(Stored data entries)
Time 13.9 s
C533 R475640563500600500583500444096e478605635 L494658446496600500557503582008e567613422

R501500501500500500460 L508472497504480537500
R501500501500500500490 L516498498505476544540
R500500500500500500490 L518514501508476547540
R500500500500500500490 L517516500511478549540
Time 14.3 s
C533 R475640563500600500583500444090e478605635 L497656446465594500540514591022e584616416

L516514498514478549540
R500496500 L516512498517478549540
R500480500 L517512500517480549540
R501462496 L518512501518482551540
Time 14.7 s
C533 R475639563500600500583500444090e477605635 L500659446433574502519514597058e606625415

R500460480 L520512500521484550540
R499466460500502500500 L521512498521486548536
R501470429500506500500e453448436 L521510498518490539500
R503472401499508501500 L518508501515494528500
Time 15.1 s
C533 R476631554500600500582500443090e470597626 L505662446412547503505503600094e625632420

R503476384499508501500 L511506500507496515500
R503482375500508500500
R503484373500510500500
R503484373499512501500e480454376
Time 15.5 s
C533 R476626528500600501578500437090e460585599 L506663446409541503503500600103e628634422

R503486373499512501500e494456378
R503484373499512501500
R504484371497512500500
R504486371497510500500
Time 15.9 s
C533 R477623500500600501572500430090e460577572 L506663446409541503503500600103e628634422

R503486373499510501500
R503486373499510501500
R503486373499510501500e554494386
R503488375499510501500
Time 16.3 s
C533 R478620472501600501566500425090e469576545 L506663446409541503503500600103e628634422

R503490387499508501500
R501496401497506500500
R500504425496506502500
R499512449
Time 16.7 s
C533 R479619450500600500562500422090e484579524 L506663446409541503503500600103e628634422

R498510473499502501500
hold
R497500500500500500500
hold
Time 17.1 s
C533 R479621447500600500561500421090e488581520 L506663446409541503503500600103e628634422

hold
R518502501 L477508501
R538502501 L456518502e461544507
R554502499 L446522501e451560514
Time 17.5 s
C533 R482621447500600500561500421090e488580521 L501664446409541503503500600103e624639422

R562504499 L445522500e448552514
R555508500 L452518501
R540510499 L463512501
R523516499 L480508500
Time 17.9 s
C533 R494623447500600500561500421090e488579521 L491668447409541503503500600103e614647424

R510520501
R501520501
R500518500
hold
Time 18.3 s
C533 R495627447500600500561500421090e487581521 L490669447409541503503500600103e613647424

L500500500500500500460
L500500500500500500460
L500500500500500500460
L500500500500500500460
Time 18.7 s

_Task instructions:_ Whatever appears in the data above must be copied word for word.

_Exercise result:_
Time 13.9 s
C533 R475640563500600500583500444096e478605635 L494658446496600500557503582008e567613422

R501500501500500500460 L508472497504480537500
R501500501500500500490 L516498498505476544540
R500500500500500500490 L518514501508476547540
R500500500500500500490 L517516500511478549540
Time 14.3 s
C533 R475640563500600500583500444090e478605635 L497656446465594500540514591022e584616416

L516514498514478549540
R500496500 L516512498517478549540
R500480500 L517512500517480549540
R501462496 L518512501518482551540
Time 14.7 s
C533 R475639563500600500583500444090e477605635 L500659446433574502519514597058e606625415

R500460480 L520512500521484550540
R499466460500502500500 L521512498521486548536
R501470429500506500500e453448436 L521510498518490539500
R503472401499508501500 L518508501515494528500
Time 15.1 s
C533 R476631554500600500582500443090e470597626 L505662446412547503505503600094e625632420

R503476384499508501500 L511506500507496515500
R503482375500508500500
R503484373500510500500
R503484373499512501500e480454376
Time 15.5 s
C533 R476626528500600501578500437090e460585599 L506663446409541503503500600103e628634422

R503486373499512501500e494456378
R503484373499512501500
R504484371497512500500
R504486371497510500500
Time 15.9 s
C533 R477623500500600501572500430090e460577572 L506663446409541503503500600103e628634422

R503486373499510501500
R503486373499510501500
R503486373499510501500e554494386
R503488375499510501500
Time 16.3 s
C533 R478620472501600501566500425090e469576545 L506663446409541503503500600103e628634422

R503490387499508501500
R501496401497506500500
R500504425496506502500
R499512449
Time 16.7 s
C533 R479619450500600500562500422090e484579524 L506663446409541503503500600103e628634422

R498510473499502501500
hold
R497500500500500500500
hold
Time 17.1 s
C533 R479621447500600500561500421090e488581520 L506663446409541503503500600103e628634422

hold
R518502501 L477508501
R538502501 L456518502e461544507
R554502499 L446522501e451560514
Time 17.5 s
C533 R482621447500600500561500421090e488580521 L501664446409541503503500600103e624639422

R562504499 L445522500e448552514
R555508500 L452518501
R540510499 L463512501
R523516499 L480508500
Time 17.9 s
C533 R494623447500600500561500421090e488579521 L491668447409541503503500600103e614647424

R510520501
R501520501
R500518500
hold
Time 18.3 s
C533 R495627447500600500561500421090e487581521 L490669447409541503503500600103e613647424

L500500500500500500460
L500500500500500500460
L500500500500500500460
L500500500500500500460
Time 18.7 s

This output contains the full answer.